Species Isolate ITS RPB2 TUB2
Leptosphaeria doliolum CBS 505.75 JF740205 KY064035 JF740144
L. etheridgei CBS 145.84 JF740254 JF740160
Plenodomus agnitus CBS 121.89 JF740194 KY064036 KY064053
P. biglobosus CBS 119951 JF740198 KY064037 KY064054
P. chrysanthemi CBS 539.63* JF740253 KY064038 KY064055
P. collinsoniae CBS 120227 JF740200 KY064039 KY064056
P. confertus CBS 375.64 AF439459 KY064040 KY064057
P. congestus CBS 244.64 AF439460 KY064041 KY064058
P. deqinensis CGMCC 3.18221 KY064027 KY064034 KY064052
P. enteroleucus CBS 142.84* JF740214 KY064042 KT266266
P. fallaciosus CBS 414.62 JF740222 KY064043
P. guttulatus MFLUCC 15-1876 KT454721
P. hendersoniae CBS 113702 JF740225 KY064044 KT266271
P. influorescens CBS 143.84* JF740228 KY064045 KT266267
P. libanotidis CBS 113795 JF740231 KY064046 KY064059
P. lindquistii CBS 381.67 JF740233
P. lingam CBS 260.94 JF740235 KY064047 KY064060
P. lupine CBS 248.92 JF740236 KY064048 KY064061
P. pimpinellae CBS 101637* JF740240 KY064062
P. sinensis MFLU 17-0767* MF072721
P. sinensis MFLU 17-0757P* MF072722
P. salvia MFLUCC 130219 KT454725
P. tracheiphilus CBS 551.93 JF740249 KY064049 KT266269
P. viscid CBS 122783* JF740256 KY064050 KY064063
P. wasabiae CBS 120119 JF740257 KT266272

Fig Phylogenetic tree generated by maximum likelihood analysis of combined ITS, TUB2 and RPB2 sequence data of Plenodomus species.
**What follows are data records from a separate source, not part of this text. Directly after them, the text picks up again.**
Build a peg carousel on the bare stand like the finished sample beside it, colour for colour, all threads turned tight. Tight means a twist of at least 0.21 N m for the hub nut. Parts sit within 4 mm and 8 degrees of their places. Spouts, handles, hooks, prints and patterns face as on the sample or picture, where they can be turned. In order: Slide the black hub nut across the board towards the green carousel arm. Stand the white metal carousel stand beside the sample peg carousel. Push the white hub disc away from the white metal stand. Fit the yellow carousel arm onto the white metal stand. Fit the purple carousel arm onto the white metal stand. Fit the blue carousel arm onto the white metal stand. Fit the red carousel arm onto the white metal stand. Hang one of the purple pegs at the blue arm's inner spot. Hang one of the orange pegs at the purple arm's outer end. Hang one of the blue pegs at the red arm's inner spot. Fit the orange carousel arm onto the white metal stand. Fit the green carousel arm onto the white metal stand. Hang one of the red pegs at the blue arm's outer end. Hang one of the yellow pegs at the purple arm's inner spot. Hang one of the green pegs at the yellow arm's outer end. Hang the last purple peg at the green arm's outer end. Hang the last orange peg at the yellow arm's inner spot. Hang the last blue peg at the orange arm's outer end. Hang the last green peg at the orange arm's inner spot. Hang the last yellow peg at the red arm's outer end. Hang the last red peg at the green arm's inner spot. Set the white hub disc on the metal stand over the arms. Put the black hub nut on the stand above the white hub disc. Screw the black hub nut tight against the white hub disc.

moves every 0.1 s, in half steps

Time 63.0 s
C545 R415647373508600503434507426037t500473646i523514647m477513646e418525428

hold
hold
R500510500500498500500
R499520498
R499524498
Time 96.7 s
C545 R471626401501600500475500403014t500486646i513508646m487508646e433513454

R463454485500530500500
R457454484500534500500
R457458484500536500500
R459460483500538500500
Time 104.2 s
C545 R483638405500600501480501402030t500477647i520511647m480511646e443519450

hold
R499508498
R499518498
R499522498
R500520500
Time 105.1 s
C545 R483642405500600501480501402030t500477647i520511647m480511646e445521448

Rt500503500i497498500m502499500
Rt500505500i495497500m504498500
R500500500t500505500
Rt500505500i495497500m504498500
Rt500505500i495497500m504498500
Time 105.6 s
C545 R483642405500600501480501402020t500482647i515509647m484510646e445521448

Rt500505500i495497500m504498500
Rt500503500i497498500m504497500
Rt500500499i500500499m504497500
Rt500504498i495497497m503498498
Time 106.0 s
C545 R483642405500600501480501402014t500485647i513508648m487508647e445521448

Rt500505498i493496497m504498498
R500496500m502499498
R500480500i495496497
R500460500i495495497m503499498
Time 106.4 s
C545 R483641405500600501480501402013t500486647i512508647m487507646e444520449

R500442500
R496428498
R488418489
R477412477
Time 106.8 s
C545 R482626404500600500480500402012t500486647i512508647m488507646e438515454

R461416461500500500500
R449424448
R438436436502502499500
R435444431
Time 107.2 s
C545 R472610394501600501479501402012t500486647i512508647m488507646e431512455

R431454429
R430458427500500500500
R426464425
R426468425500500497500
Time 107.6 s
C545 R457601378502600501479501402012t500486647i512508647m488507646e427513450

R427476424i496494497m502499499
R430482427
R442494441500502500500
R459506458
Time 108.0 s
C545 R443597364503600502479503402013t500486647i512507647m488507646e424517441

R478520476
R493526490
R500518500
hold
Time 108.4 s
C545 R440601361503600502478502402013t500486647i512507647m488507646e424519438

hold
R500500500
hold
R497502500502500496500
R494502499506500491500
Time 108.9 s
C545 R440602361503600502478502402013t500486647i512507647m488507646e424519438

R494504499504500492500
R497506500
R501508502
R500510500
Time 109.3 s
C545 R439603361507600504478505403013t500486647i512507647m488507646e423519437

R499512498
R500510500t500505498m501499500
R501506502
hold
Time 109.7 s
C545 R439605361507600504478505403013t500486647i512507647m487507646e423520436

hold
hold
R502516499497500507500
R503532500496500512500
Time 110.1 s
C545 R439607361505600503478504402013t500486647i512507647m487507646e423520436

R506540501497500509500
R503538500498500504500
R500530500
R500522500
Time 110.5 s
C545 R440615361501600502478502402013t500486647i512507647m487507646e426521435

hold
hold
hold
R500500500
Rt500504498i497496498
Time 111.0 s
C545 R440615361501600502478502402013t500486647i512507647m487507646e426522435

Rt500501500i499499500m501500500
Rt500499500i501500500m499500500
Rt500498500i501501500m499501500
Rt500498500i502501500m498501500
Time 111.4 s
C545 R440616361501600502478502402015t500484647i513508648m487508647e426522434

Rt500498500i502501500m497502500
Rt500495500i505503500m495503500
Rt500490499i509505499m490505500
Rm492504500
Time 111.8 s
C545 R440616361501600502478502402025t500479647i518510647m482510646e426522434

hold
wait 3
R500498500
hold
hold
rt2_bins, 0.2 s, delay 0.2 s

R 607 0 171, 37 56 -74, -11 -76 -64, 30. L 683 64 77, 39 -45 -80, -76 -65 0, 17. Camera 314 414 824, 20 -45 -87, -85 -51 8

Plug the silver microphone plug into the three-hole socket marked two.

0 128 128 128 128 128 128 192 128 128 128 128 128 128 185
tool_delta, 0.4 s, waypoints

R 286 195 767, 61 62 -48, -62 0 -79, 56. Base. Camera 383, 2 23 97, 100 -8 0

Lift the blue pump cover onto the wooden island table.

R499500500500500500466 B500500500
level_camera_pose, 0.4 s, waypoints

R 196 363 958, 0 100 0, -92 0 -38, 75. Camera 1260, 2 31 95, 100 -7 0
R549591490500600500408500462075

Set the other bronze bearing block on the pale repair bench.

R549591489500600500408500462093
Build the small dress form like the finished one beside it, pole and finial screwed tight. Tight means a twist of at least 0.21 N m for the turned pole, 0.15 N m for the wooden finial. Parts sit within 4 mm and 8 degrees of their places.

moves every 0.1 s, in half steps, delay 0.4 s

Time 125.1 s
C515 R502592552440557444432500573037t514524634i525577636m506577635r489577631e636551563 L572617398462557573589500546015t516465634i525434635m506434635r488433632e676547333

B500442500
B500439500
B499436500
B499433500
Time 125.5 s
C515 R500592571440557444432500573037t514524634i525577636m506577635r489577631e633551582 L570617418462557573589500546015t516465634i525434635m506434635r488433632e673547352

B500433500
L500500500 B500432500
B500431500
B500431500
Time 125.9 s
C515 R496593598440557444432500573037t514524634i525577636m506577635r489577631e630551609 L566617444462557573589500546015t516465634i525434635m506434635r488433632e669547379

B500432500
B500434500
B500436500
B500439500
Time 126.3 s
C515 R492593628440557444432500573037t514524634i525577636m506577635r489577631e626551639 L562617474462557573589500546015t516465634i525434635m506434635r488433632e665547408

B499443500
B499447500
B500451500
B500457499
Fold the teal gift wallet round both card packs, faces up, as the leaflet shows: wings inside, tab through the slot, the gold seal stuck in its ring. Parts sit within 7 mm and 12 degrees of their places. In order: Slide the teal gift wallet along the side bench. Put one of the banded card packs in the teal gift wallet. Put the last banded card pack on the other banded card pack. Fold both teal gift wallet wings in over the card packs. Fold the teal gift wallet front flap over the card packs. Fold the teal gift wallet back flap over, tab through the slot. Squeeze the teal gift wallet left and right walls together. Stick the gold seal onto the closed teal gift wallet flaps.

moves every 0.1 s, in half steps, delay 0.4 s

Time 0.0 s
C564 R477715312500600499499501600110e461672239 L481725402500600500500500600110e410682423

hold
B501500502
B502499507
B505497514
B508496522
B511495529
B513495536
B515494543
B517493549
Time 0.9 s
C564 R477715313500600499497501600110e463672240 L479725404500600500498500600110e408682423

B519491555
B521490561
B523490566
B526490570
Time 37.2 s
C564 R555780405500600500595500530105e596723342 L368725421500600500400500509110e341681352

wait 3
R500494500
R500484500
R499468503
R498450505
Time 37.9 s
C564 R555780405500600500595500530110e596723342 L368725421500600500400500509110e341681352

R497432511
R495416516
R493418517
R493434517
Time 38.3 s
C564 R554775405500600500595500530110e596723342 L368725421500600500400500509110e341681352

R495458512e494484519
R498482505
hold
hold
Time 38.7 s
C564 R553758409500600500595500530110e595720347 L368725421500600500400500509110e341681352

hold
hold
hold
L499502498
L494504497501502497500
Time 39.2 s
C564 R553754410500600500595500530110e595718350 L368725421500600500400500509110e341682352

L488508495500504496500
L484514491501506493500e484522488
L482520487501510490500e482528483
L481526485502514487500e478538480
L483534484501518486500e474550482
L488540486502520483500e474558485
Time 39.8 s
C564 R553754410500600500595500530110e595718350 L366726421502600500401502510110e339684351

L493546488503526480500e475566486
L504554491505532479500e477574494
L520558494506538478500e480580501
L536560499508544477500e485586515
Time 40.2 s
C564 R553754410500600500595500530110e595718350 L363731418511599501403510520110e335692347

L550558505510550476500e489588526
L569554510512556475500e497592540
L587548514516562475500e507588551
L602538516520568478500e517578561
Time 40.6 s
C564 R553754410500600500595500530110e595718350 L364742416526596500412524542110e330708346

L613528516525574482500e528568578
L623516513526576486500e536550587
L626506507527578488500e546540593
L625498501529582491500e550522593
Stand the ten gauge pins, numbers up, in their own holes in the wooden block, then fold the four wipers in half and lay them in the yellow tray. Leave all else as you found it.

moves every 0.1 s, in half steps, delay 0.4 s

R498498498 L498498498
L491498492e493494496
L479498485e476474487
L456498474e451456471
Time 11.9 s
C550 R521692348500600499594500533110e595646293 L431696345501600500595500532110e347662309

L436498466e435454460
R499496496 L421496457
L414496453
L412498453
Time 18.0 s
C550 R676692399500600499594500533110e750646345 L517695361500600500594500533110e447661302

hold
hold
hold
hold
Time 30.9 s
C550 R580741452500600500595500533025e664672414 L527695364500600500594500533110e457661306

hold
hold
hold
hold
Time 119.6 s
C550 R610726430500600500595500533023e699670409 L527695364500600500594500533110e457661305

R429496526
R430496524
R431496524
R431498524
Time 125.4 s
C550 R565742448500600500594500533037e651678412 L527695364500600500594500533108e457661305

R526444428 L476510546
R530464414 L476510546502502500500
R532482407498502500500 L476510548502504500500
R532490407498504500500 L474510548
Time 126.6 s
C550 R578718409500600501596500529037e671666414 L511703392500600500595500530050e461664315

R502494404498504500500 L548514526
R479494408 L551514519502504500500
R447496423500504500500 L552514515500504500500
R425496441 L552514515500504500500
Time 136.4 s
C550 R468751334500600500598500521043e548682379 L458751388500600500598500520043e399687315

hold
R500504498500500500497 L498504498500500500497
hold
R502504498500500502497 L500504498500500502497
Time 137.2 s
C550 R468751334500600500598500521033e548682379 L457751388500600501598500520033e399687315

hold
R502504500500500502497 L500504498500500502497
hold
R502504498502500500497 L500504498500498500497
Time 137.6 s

Related sequences were obtained from GenBank. Twenty-five strains are included in the analyses, which comprise 1695 characters including gaps. Tree was rooted with Leptosphaeria doliolum (CBS 505.75) and L. etheridgei (CBS 145.84). The best scoring RAxML tree with a final likelihood value of -10464.446766 is presented. The matrix had 651 distinct alignment patterns, with 23.12% of undetermined characters or gaps. Estimated base frequencies were as follows; A = 0.228545, C = 0.263966, G = 0.25175, T = 0.25574; substitution rates AC = 1.629051, AG = 5.903589, AT = 1.764611, CG = 1.424439, CT = 9.08177, GT = 1.000000; gamma distribution shape parameter α = 0.359918. RAxML bootstrap support values ≥60% (BT) are shown respectively near the nodes. The scale bar indicates 0.07 changes. T, ET and PT indicate ex-type, ex-epitype, and ex-paratype strains, respectively.